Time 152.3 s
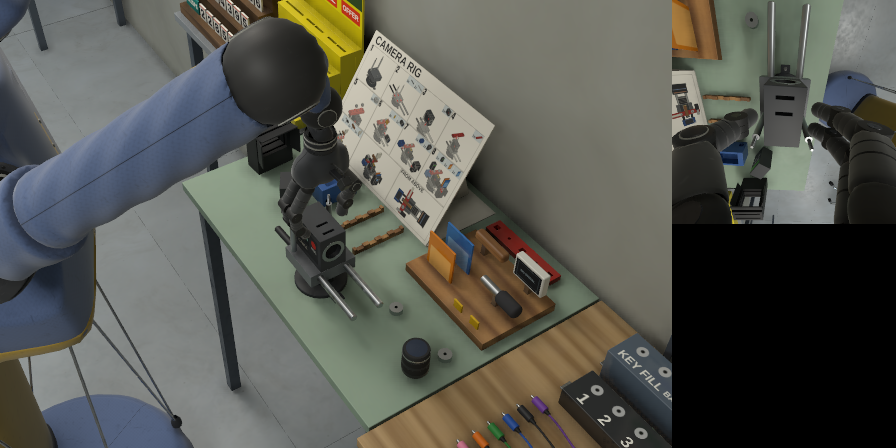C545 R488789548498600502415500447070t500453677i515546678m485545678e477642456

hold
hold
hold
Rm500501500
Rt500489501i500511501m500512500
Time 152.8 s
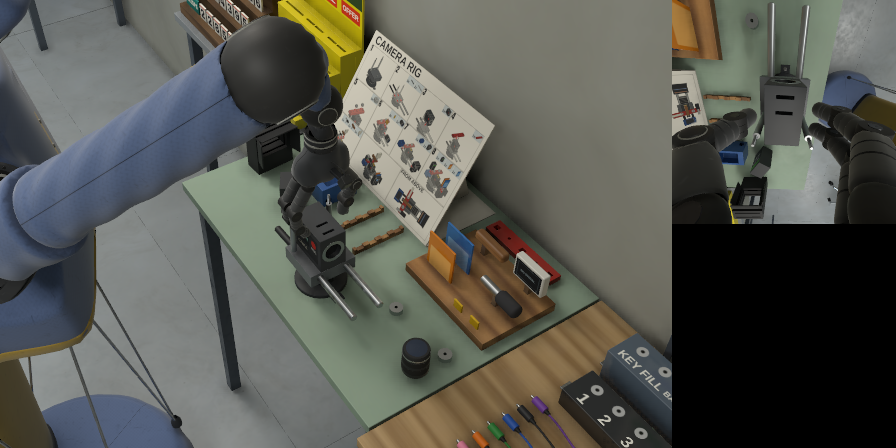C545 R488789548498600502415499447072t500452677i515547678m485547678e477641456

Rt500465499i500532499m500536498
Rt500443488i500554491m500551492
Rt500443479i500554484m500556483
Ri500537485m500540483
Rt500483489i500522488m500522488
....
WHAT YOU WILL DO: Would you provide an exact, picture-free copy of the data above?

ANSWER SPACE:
Time 152.3 s
C545 R488789548498600502415500447070t500453677i515546678m485545678e477642456

hold
hold
hold
Rm500501500
Rt500489501i500511501m500512500
Time 152.8 s
C545 R488789548498600502415499447072t500452677i515547678m485547678e477641456

Rt500465499i500532499m500536498
Rt500443488i500554491m500551492
Rt500443479i500554484m500556483
Ri500537485m500540483
Rt500483489i500522488m500522488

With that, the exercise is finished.